DRAGON: Domain-specific Robust Automatic Data Generation for RAG Optimization

TL;DR

DRAGON introduces a domain-specific data generation framework and benchmark to improve retrieval-augmented generation (RAG) performance, robustness, and cross-domain generalization in knowledge-intensive tasks.

Contribution

It presents a novel data-construction and synthetic data-generation pipeline tailored for domain-specific RAG, along with DRAGONBench, a comprehensive benchmark for evaluation.

Findings

Retrievers trained on DRAGON-generated data show significant performance improvements.

The approach enhances cross-domain generalization of RAG systems.
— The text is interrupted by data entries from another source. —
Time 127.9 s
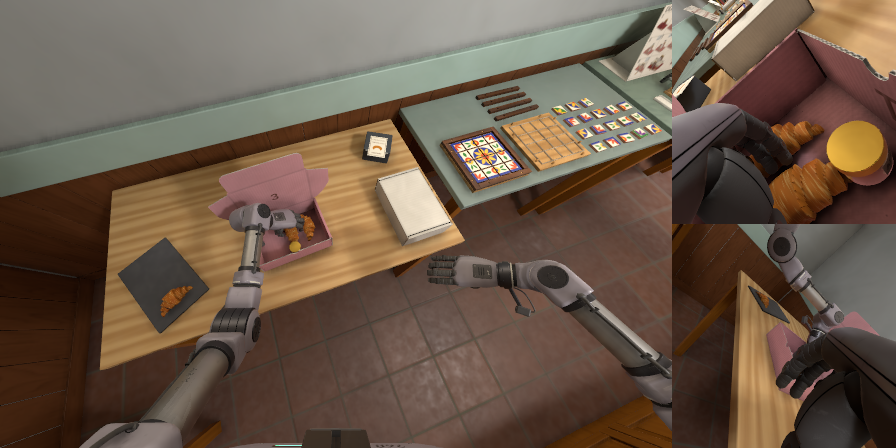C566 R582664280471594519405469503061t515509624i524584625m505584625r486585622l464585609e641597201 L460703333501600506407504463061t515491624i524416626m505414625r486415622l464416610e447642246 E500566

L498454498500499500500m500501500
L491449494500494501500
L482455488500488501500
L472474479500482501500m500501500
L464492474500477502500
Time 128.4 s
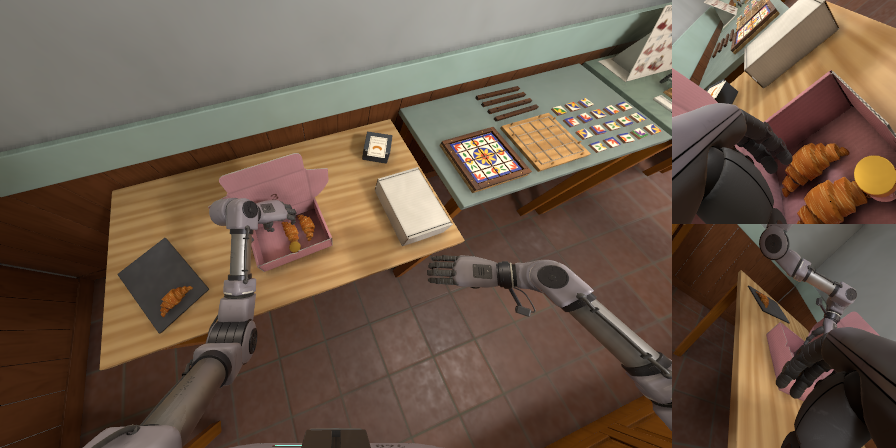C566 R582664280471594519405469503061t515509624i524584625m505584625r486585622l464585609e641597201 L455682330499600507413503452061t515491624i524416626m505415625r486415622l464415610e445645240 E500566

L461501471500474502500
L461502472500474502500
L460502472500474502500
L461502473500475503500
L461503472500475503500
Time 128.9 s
Integrated optimized retrievers improve accuracy across various RAG paradigms.

Abstract

Retrieval-augmented generation (RAG) can substantially enhance the performance of LLMs on knowledge-intensive tasks. Various RAG paradigms - including vanilla, planning-based, and iterative RAG - all depend on a robust retriever, yet existing retrievers rely heavily on public knowledge and often falter when faced with domain-specific queries. To address these limitations, we introduce DRAGON, a framework that combines a data-construction modeling approach with a scalable synthetic data-generation pipeline, specifically designed to optimize domain-specific retrieval performance and bolster retriever robustness. To evaluate RAG performance on domain-specific RAGs, we propose DRAGONBench, a benchmark spanning 8 domain-specific document collections across 4 distinct fields and featuring a wide spectrum of query complexities, answerability, and hop numbers. Leveraging DRAGON, we generate a large-scale synthetic dataset - encompassing both single-hop and multi-hop queries - to enrich retriever training. Extensive experiments demonstrate that retrievers trained on this data yield significant performance gains and exhibit strong cross-domain generalization. Moreover, when our optimized retrievers are integrated into vanilla, planning-based, and iterative RAG paradigms, we observe consistent end-to-end improvements in system accuracy.